Figure 4: Sex and age in relation to PCMV detection. (a) Comparison of PCMV detection rate between female and male animals. (b) Comparison of PCMV detection rate between age classes. Animals were grouped into two categories: “Less than six months of age” (piglets,n=9) and “Six months of age or older” (juveniles,n=2, and subadults/adults,n=37). Fisher's exact test,p-values are shown (the asterisk indicates a significant difference). 

Figure 5: Seasonal variation in the PCMV detection rate. (a) Curves showing the cumulative relative frequency of PCMV(−) and PCMV(+) cases along an annual cycle. (b) PCMV detection rate in each trimester. Fisher's exact test,p-values are shown (asterisks indicate significant differences). 

Discussion

Circulation of PCMV in Northeastern Patagonia was assessed through the detection of viral genomes in tonsil tissue from hunted wild boars, which were sampled over an extensive area in Buenos Aires and Río Negro provinces. It was found that 56% of the studied individuals carried the virus, an overall rate that is in line with what was reported for herds of domestic pigs in Asia, Europe, North America and South America7,13,14,19. It should be noted that the prevalence of PCMV is usually estimated using live swine oronasal swabs as samples, a difference with our study that must be taken into account when making comparisons. With regard to the geographical distribution of PCMV-infected animals, the performed analyses showed no evidence of a spatial aggregation of positive cases, suggesting a regular pattern of PCMV spread throughout the entire region analyzed, without major deviations in viral prevalence for any locality. In addition, while no differences between sexes were observed in relation to PCMV status, piglets exhibited a percentage of PCMV positive cases that almost doubles that calculated for all the other growth stages combined. This latter result is similar to previous observations made in domestic pigs, in which the high infection rate of piglets is attributable to the importance of vertical transmission13,14. Finally, it was observed that the frequency of PCMV(+) cases varies along the year, with a sharp increase in autumn. There are references indicating that temperature fluctuations might predispose to PCMV infection and disease development in domestic pigs2. Therefore, in wild boars, the drop in temperatures typical of the autumn weather could modify the PCMV transmission rate and lead to the emergence of newly infected animals, although it is also possible that the main effect of this seasonal factor is to enhance viral replication and particle shedding to simply make PCMV more easily detectable in formerly infected animals.

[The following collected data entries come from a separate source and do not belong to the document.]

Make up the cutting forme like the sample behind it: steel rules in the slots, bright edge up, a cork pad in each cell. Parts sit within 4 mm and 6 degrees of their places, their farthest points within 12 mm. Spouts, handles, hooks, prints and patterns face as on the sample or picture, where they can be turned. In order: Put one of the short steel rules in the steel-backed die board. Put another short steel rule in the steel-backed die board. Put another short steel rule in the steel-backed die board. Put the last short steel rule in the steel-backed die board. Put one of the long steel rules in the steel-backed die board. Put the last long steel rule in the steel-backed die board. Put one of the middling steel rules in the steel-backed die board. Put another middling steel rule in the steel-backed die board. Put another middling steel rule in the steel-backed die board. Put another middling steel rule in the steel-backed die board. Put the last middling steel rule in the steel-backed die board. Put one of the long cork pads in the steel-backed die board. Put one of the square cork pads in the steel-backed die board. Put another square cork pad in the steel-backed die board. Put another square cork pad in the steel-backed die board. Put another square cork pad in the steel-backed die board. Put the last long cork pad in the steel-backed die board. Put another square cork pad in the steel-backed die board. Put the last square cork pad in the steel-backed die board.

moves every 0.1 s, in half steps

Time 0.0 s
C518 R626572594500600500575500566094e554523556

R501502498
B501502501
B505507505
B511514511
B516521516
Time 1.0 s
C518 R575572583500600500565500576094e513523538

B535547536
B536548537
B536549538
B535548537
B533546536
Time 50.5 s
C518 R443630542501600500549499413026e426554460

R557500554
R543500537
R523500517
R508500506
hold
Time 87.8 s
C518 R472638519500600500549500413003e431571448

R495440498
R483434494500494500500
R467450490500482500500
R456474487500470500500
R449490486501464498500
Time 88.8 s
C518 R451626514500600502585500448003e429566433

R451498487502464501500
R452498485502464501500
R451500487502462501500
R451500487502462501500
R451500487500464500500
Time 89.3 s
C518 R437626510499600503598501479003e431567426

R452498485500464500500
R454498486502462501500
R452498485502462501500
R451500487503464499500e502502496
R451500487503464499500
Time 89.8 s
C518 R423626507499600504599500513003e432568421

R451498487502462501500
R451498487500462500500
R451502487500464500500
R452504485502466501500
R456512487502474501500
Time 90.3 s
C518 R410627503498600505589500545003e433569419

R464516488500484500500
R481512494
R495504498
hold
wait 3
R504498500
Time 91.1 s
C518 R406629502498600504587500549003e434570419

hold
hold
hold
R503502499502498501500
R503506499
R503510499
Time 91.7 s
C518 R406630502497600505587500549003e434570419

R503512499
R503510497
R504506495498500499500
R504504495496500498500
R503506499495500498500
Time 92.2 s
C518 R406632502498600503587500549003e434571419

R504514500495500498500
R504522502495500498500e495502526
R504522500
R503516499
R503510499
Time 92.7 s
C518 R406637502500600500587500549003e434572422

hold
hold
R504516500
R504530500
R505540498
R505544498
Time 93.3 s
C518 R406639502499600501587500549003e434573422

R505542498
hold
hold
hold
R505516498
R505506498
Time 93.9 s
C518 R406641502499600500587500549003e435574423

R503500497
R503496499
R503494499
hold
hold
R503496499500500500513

Taken together, the findings summarized above point to the importance of free-living wild boars as dispersal agents for PCMV. There is no previous information on the prevalence of this virus in domestic pigs within the area covered by this study, where a number of small producers (including families that raise animals for their own consumption) develop semi-intensive livestock practices1. Low-resource conditions generally allow contact between farm pigs and wild boars and, in this context, a shared viral circulation mediated by multiple cross-transmission events can be expected. Further research is required to determine the extent to which this epidemiological dynamic in Northeastern Patagonia can affect both pig production and ecological aspects of wild boar populations.

Funding

This study was financially supported in part by Universidad Nacional de Río Negro (UNRN) [PI 40-C-666, 2017] and Universidad Nacional de Río Negro (UNRN) [PI 40-C-717, 2018].

Conflict of interest

The authors declare that they have no conflicts of interest.